Freeport-McMoRan Copper & Gold Inc., the world’s biggest publicly traded copper miner, raised its forecast in April for capital spending to about $4.3 billion from $4 billion in January. Earnings beat estimates for a 15th straight quarter as production dropped less than forecast for the first three months of 2012, the Phoenix-based company said.
Intel Investment
Intel Corp., based in Santa Clara, California, has boosted investment for the past eight quarters to a record $2.97 billion, with analysts estimating that spending will surpass $3 billion this quarter, as the chipmaker overhauls older plants and builds new ones, according to data compiled by Bloomberg. Chief Financial Officer Stacy Smith said this month that Intel expects gross margin, a measure of profitability, to be at the high end of its historical range next year.
The U.S. economy expanded 2.2 percent last quarter. The average quarterly rate of 2.4 percent since June 2009 is the slowest for a post-recession recovery period since World War II, Bloomberg data show.
Orders for computers, machinery and other non-military equipment dropped 1.9 percent in April, decreasing for a second month, data from the Commerce Department showed last week. Economists forecast a gain of 0.8 percent, according to the median of 49 estimates in a Bloomberg survey.
Jason Brady, a managing director at Thornburg Investment Management in Santa Fe, New Mexico, said the U.S. economy is expanding slowly enough that the European debt crisis has the potential to cause a recession.
Business Prospects
“How long is it going to look like that?” Brady, who helps oversee about $76 billion at Thornburg, said in a May 24 phone interview. “If the prospects for businesses generally are less good, slower economic growth, slower global growth, then investing in those businesses is far less helpful.”

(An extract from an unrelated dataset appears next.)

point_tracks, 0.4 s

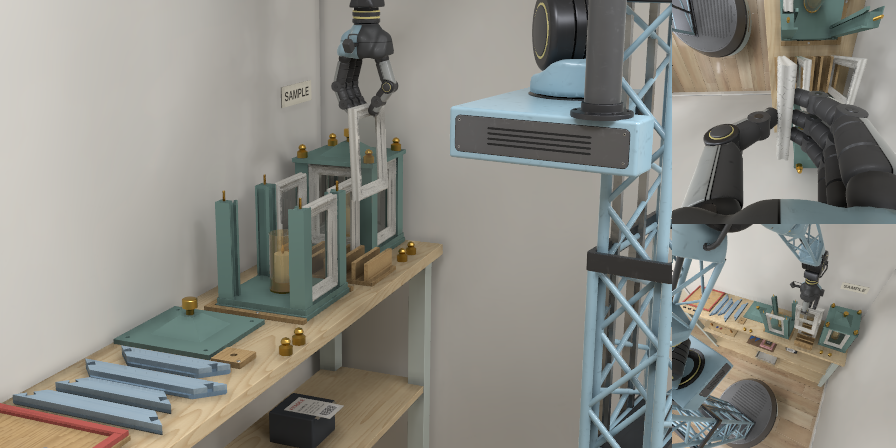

Companies such as NetApp Inc., which sells hardware and software for storing data, have yet to benefit from a boost in spending as waning demand for their products and services translates into lower returns. The Sunnyvale, California-based company last week forecast first-quarter earnings that trailed analyst estimates, citing increasing uncertainty about the economic environment.
Dell Inc. CEO Michael Dell said revenue will miss estimates for the period ending in July as he’s seeing a “delay and pause in spending activity” by larger customers. Cisco Systems Inc. CEO John Chambers also said earlier this month that a decline in orders from big companies hurt fourth-quarter sales projections.
‘Growth Opportunities’
To Pioneer Investments’ John Carey, the slower-than-average expansion is a benefit for CEOs because they can increase capital spending at a steady pace, enabling a broader expansion for the economy over a longer period.
“Companies are now seeing some attractive growth opportunities for the long term,” Carey, who helps oversee about $220 billion at Pioneer in Boston, said in a telephone interview on May 23. “The more moderate growth rate means that companies don’t have to feel quite as pressured to hire lots of people and build lots of new plant right away, they can take their time and plan in a more deliberate way.”
“That’s a positive for creating conditions for a more sustained kind of recovery,” he said.